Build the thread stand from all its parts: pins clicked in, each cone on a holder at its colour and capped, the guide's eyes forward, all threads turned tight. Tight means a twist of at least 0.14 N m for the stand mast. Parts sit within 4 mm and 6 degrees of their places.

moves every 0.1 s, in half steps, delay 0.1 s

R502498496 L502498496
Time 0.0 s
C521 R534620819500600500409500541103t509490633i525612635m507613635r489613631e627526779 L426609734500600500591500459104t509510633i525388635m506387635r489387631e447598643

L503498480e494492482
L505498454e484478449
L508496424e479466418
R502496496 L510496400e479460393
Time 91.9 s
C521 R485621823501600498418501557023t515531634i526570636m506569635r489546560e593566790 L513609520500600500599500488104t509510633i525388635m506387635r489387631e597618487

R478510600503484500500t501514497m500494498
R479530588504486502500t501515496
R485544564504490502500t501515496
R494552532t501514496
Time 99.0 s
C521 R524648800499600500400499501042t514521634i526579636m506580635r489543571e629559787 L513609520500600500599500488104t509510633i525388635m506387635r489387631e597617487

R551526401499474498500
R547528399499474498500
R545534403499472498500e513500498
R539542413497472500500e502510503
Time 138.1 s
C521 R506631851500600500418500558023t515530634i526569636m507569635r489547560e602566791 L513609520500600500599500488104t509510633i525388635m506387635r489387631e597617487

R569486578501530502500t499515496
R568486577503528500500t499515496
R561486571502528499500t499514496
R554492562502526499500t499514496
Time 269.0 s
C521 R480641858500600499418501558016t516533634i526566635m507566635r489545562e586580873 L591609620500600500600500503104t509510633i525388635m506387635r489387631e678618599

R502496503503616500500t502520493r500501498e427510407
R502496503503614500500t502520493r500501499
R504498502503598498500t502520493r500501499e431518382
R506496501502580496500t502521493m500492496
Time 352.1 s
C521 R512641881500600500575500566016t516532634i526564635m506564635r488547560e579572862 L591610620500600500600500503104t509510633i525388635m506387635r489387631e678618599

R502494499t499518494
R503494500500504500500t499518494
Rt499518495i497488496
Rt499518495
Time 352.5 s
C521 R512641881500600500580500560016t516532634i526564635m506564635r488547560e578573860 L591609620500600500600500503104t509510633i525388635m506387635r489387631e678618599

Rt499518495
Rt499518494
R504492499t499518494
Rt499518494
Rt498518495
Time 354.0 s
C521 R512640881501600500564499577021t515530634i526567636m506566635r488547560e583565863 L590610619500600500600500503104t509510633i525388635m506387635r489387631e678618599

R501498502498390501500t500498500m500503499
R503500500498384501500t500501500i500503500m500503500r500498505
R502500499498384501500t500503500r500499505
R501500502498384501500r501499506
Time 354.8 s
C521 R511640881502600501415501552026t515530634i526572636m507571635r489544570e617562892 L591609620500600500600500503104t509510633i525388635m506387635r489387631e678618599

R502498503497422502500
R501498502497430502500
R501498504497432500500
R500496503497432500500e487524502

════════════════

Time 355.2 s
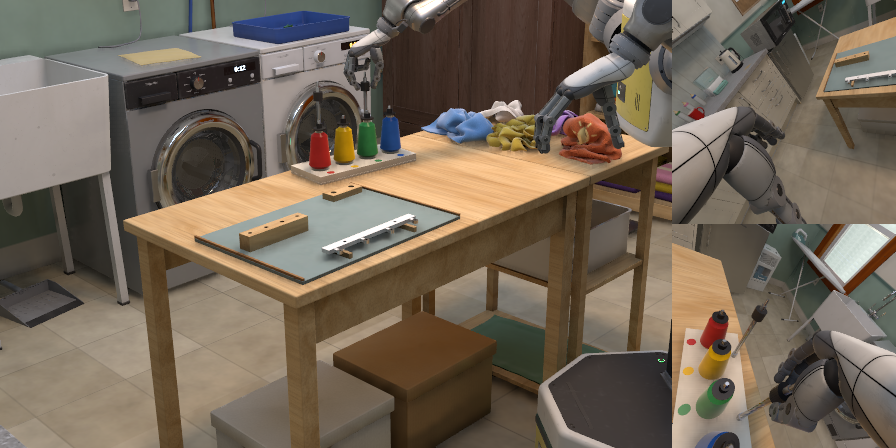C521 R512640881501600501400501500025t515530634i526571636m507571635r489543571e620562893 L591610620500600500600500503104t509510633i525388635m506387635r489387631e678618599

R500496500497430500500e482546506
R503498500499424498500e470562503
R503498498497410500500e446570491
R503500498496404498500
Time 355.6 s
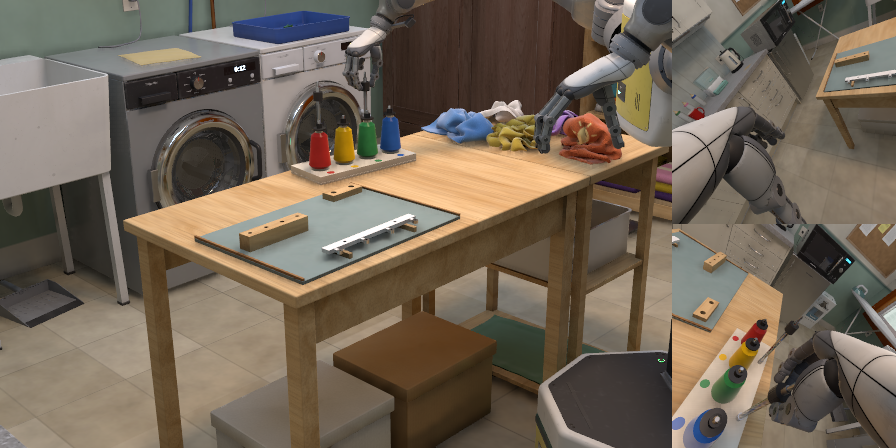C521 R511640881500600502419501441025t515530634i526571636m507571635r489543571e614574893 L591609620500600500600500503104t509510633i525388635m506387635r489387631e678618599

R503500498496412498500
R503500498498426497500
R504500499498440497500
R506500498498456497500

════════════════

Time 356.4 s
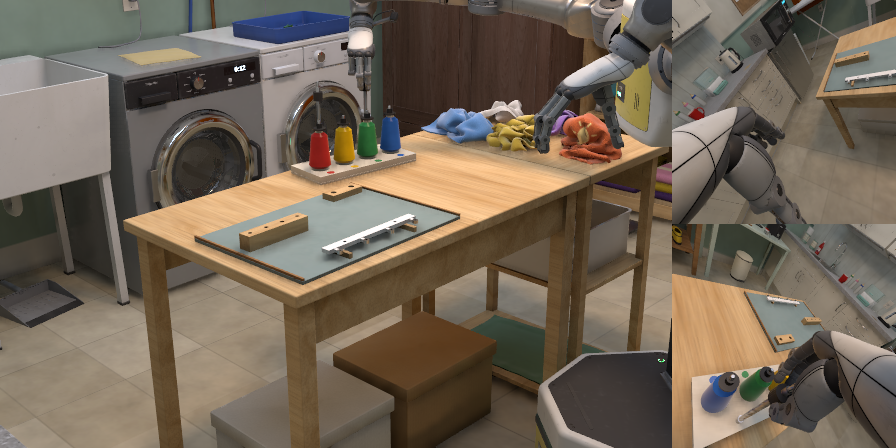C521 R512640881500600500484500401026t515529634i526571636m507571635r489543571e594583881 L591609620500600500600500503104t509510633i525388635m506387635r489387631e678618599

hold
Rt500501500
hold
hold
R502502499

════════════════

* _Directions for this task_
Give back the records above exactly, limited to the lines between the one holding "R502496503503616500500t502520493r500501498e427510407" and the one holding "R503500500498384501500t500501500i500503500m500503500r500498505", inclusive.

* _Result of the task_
R502496503503616500500t502520493r500501498e427510407
R502496503503614500500t502520493r500501499
R504498502503598498500t502520493r500501499e431518382
R506496501502580496500t502521493m500492496
Time 352.1 s
C521 R512641881500600500575500566016t516532634i526564635m506564635r488547560e579572862 L591610620500600500600500503104t509510633i525388635m506387635r489387631e678618599

R502494499t499518494
R503494500500504500500t499518494
Rt499518495i497488496
Rt499518495
Time 352.5 s
C521 R512641881500600500580500560016t516532634i526564635m506564635r488547560e578573860 L591609620500600500600500503104t509510633i525388635m506387635r489387631e678618599

Rt499518495
Rt499518494
R504492499t499518494
Rt499518494
Rt498518495
Time 354.0 s
C521 R512640881501600500564499577021t515530634i526567636m506566635r488547560e583565863 L590610619500600500600500503104t509510633i525388635m506387635r489387631e678618599

R501498502498390501500t500498500m500503499
R503500500498384501500t500501500i500503500m500503500r500498505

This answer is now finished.